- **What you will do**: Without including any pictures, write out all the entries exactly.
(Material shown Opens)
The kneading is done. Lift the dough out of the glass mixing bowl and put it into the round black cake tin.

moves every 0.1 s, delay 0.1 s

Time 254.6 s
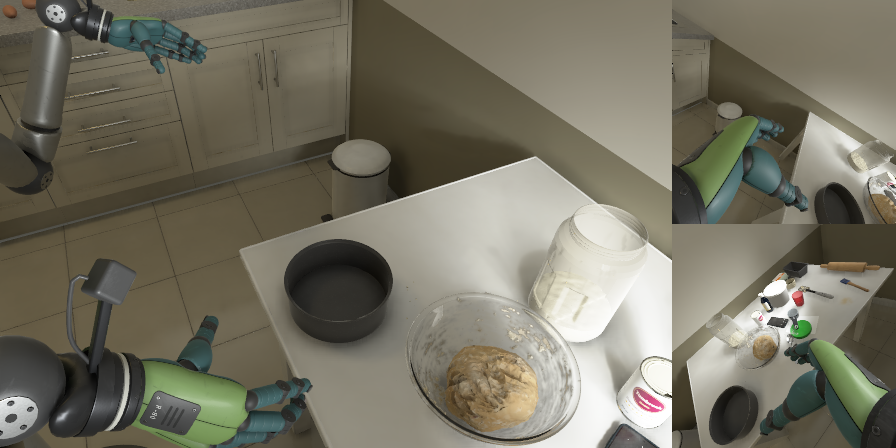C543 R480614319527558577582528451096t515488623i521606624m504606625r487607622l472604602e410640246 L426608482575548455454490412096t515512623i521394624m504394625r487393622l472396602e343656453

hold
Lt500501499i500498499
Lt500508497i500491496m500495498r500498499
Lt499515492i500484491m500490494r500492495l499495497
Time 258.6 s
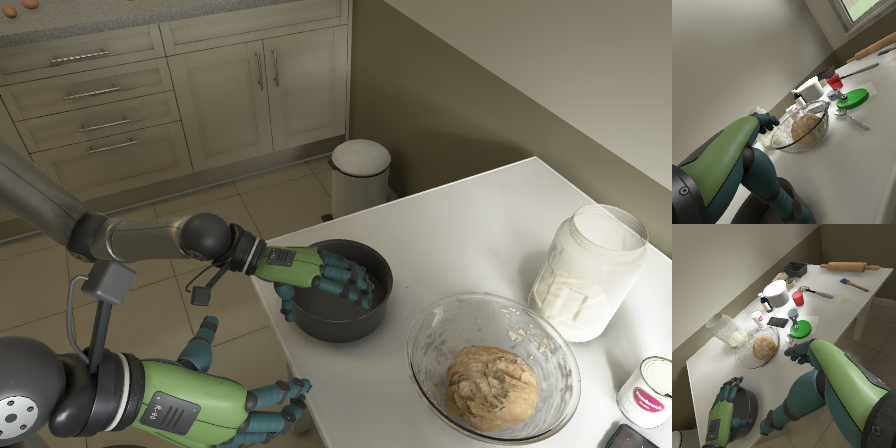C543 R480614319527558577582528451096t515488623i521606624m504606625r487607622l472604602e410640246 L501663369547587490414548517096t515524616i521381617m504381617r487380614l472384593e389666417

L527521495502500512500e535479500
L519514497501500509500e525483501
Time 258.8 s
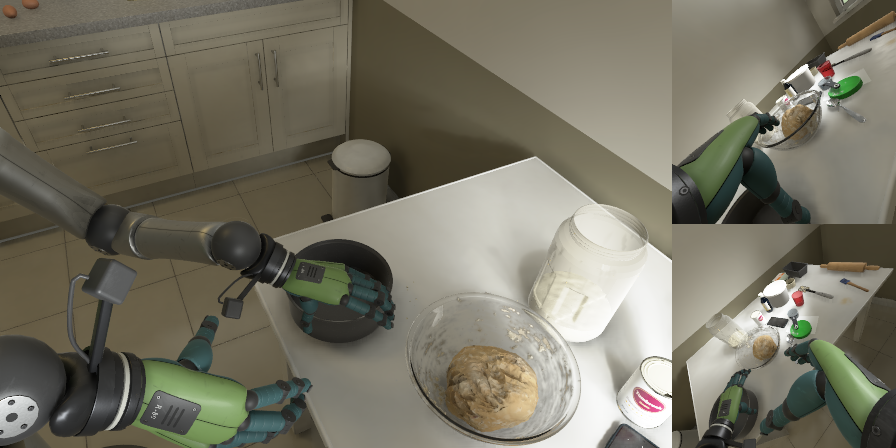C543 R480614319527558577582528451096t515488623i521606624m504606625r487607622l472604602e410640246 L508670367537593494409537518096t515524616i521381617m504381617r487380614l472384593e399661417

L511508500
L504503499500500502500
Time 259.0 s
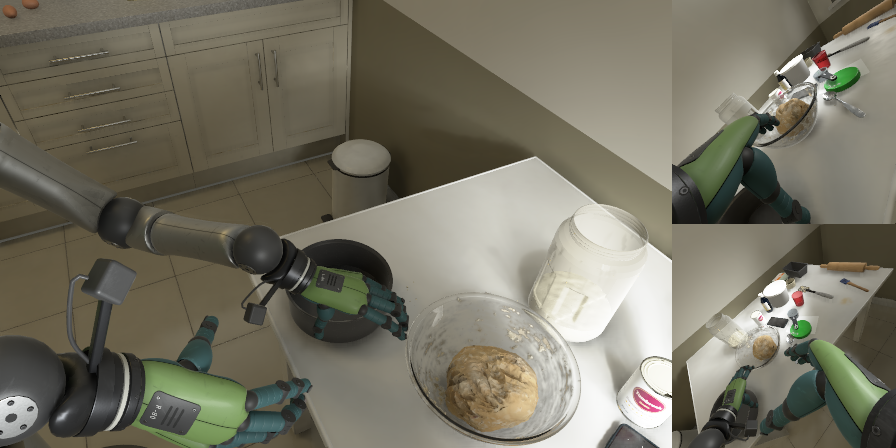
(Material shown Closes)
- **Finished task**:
The kneading is done. Lift the dough out of the glass mixing bowl and put it into the round black cake tin.

moves every 0.1 s, delay 0.1 s

Time 254.6 s
C543 R480614319527558577582528451096t515488623i521606624m504606625r487607622l472604602e410640246 L426608482575548455454490412096t515512623i521394624m504394625r487393622l472396602e343656453

hold
Lt500501499i500498499
Lt500508497i500491496m500495498r500498499
Lt499515492i500484491m500490494r500492495l499495497
Time 258.6 s
C543 R480614319527558577582528451096t515488623i521606624m504606625r487607622l472604602e410640246 L501663369547587490414548517096t515524616i521381617m504381617r487380614l472384593e389666417

L527521495502500512500e535479500
L519514497501500509500e525483501
Time 258.8 s
C543 R480614319527558577582528451096t515488623i521606624m504606625r487607622l472604602e410640246 L508670367537593494409537518096t515524616i521381617m504381617r487380614l472384593e399661417

L511508500
L504503499500500502500
Time 259.0 s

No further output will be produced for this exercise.